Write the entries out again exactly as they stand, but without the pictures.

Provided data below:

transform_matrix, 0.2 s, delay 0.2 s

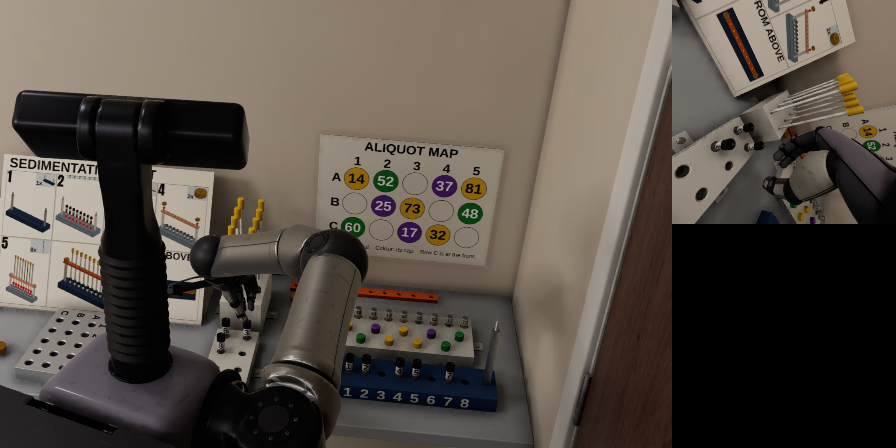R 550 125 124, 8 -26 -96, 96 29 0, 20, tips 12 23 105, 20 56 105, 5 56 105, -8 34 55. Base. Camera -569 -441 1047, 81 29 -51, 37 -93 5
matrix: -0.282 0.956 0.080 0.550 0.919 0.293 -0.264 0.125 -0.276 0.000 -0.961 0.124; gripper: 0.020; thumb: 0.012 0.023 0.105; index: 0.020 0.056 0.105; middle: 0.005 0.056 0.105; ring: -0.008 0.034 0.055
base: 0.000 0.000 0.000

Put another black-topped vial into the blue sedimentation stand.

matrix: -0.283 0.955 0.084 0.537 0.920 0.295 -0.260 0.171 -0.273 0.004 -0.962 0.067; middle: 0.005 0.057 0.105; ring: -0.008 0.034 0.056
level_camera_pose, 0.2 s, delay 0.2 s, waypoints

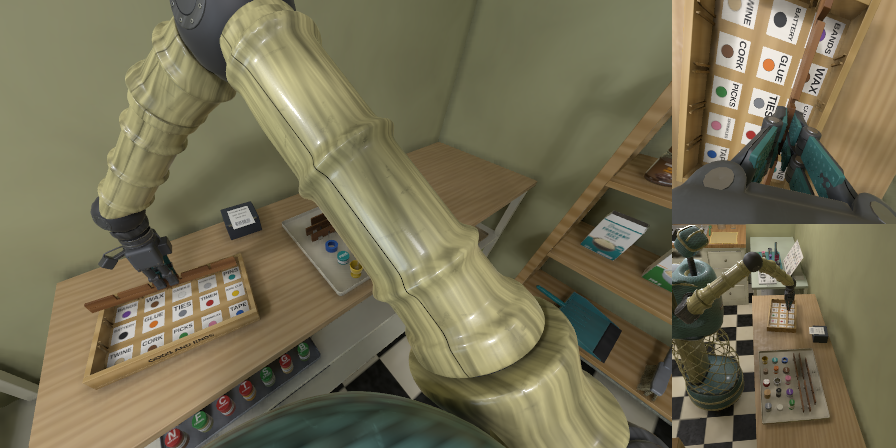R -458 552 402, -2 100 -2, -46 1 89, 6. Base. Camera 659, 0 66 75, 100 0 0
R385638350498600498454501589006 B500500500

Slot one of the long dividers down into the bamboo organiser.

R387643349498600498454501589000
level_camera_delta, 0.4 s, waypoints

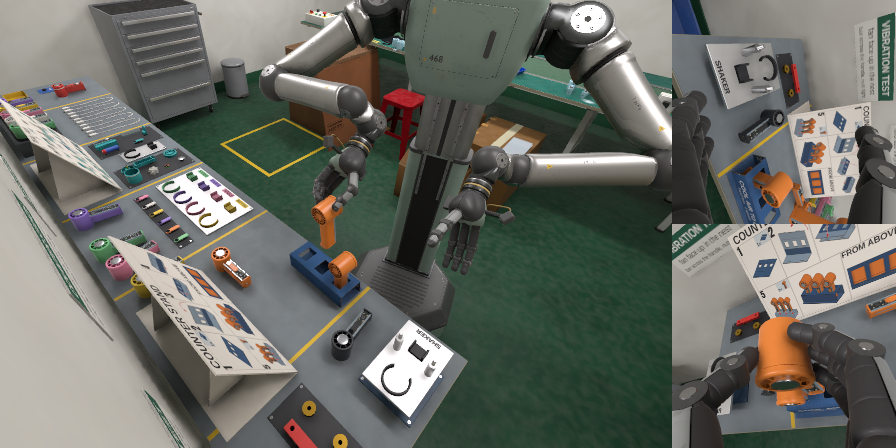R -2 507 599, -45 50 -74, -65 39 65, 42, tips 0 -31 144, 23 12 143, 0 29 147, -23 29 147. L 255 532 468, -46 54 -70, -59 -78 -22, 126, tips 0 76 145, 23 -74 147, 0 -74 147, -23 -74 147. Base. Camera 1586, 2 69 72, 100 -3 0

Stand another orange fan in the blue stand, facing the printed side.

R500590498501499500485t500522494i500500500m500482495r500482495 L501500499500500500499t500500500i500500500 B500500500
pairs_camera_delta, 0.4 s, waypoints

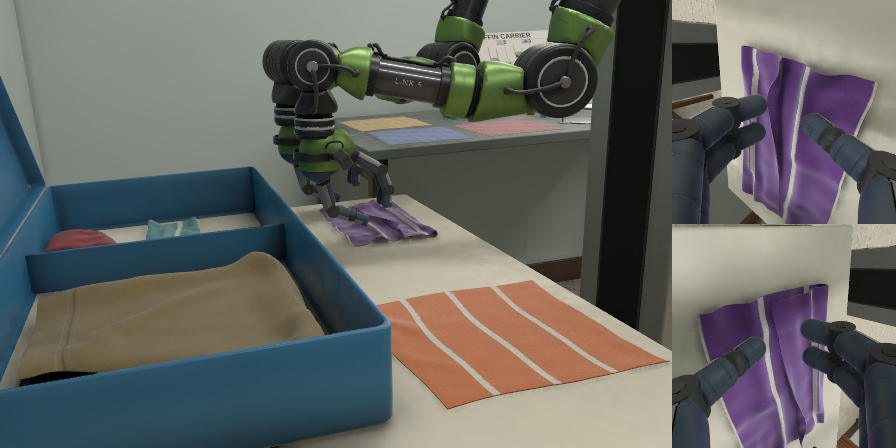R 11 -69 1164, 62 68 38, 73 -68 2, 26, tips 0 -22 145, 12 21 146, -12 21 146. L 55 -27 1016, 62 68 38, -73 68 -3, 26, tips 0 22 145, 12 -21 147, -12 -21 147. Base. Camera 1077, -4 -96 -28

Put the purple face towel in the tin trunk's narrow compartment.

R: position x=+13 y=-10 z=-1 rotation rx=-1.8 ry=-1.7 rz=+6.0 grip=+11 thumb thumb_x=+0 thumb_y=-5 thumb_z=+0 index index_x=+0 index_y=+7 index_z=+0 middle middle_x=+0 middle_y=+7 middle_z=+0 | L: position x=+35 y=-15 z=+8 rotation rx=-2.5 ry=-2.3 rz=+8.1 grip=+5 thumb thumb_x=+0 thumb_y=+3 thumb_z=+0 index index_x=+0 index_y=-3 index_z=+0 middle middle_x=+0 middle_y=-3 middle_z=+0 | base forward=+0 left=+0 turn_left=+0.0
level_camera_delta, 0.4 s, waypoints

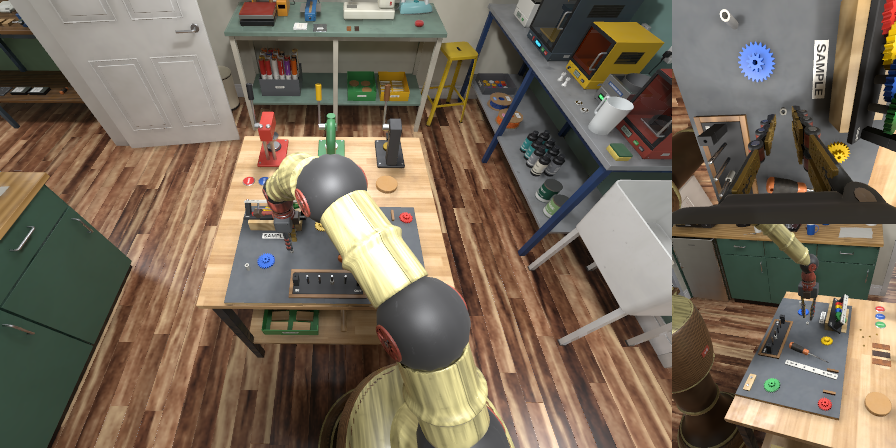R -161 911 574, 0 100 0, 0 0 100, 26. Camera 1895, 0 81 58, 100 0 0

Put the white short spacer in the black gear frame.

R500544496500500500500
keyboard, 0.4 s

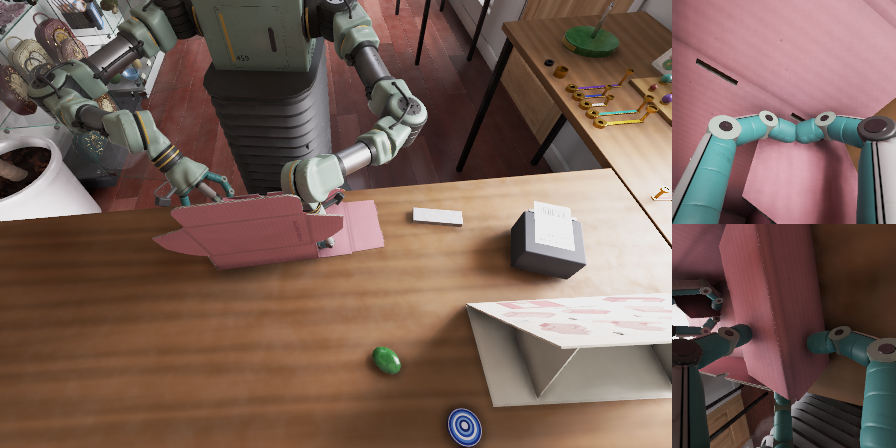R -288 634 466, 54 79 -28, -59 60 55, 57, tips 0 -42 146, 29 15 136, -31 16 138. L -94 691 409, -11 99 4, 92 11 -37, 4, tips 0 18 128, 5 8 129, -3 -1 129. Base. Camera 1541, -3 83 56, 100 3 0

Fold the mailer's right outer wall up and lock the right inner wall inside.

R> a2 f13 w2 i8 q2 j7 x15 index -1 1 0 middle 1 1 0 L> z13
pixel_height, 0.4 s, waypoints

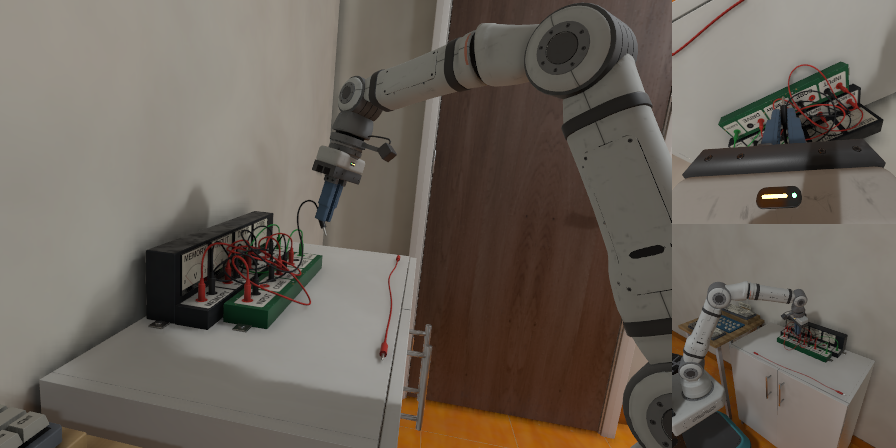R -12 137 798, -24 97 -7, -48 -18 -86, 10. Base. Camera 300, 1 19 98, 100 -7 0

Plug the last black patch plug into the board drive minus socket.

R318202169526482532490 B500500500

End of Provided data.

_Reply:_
transform_matrix, 0.2 s, delay 0.2 s

R 550 125 124, 8 -26 -96, 96 29 0, 20, tips 12 23 105, 20 56 105, 5 56 105, -8 34 55. Base. Camera -569 -441 1047, 81 29 -51, 37 -93 5
matrix: -0.282 0.956 0.080 0.550 0.919 0.293 -0.264 0.125 -0.276 0.000 -0.961 0.124; gripper: 0.020; thumb: 0.012 0.023 0.105; index: 0.020 0.056 0.105; middle: 0.005 0.056 0.105; ring: -0.008 0.034 0.055
base: 0.000 0.000 0.000

Put another black-topped vial into the blue sedimentation stand.

matrix: -0.283 0.955 0.084 0.537 0.920 0.295 -0.260 0.171 -0.273 0.004 -0.962 0.067; middle: 0.005 0.057 0.105; ring: -0.008 0.034 0.056
level_camera_pose, 0.2 s, delay 0.2 s, waypoints

R -458 552 402, -2 100 -2, -46 1 89, 6. Base. Camera 659, 0 66 75, 100 0 0
R385638350498600498454501589006 B500500500

Slot one of the long dividers down into the bamboo organiser.

R387643349498600498454501589000
level_camera_delta, 0.4 s, waypoints

R -2 507 599, -45 50 -74, -65 39 65, 42, tips 0 -31 144, 23 12 143, 0 29 147, -23 29 147. L 255 532 468, -46 54 -70, -59 -78 -22, 126, tips 0 76 145, 23 -74 147, 0 -74 147, -23 -74 147. Base. Camera 1586, 2 69 72, 100 -3 0

Stand another orange fan in the blue stand, facing the printed side.

R500590498501499500485t500522494i500500500m500482495r500482495 L501500499500500500499t500500500i500500500 B500500500
pairs_camera_delta, 0.4 s, waypoints

R 11 -69 1164, 62 68 38, 73 -68 2, 26, tips 0 -22 145, 12 21 146, -12 21 146. L 55 -27 1016, 62 68 38, -73 68 -3, 26, tips 0 22 145, 12 -21 147, -12 -21 147. Base. Camera 1077, -4 -96 -28

Put the purple face towel in the tin trunk's narrow compartment.

R: position x=+13 y=-10 z=-1 rotation rx=-1.8 ry=-1.7 rz=+6.0 grip=+11 thumb thumb_x=+0 thumb_y=-5 thumb_z=+0 index index_x=+0 index_y=+7 index_z=+0 middle middle_x=+0 middle_y=+7 middle_z=+0 | L: position x=+35 y=-15 z=+8 rotation rx=-2.5 ry=-2.3 rz=+8.1 grip=+5 thumb thumb_x=+0 thumb_y=+3 thumb_z=+0 index index_x=+0 index_y=-3 index_z=+0 middle middle_x=+0 middle_y=-3 middle_z=+0 | base forward=+0 left=+0 turn_left=+0.0
level_camera_delta, 0.4 s, waypoints

R -161 911 574, 0 100 0, 0 0 100, 26. Camera 1895, 0 81 58, 100 0 0

Put the white short spacer in the black gear frame.

R500544496500500500500
keyboard, 0.4 s

R -288 634 466, 54 79 -28, -59 60 55, 57, tips 0 -42 146, 29 15 136, -31 16 138. L -94 691 409, -11 99 4, 92 11 -37, 4, tips 0 18 128, 5 8 129, -3 -1 129. Base. Camera 1541, -3 83 56, 100 3 0

Fold the mailer's right outer wall up and lock the right inner wall inside.

R> a2 f13 w2 i8 q2 j7 x15 index -1 1 0 middle 1 1 0 L> z13
pixel_height, 0.4 s, waypoints

R -12 137 798, -24 97 -7, -48 -18 -86, 10. Base. Camera 300, 1 19 98, 100 -7 0

Plug the last black patch plug into the board drive minus socket.

R318202169526482532490 B500500500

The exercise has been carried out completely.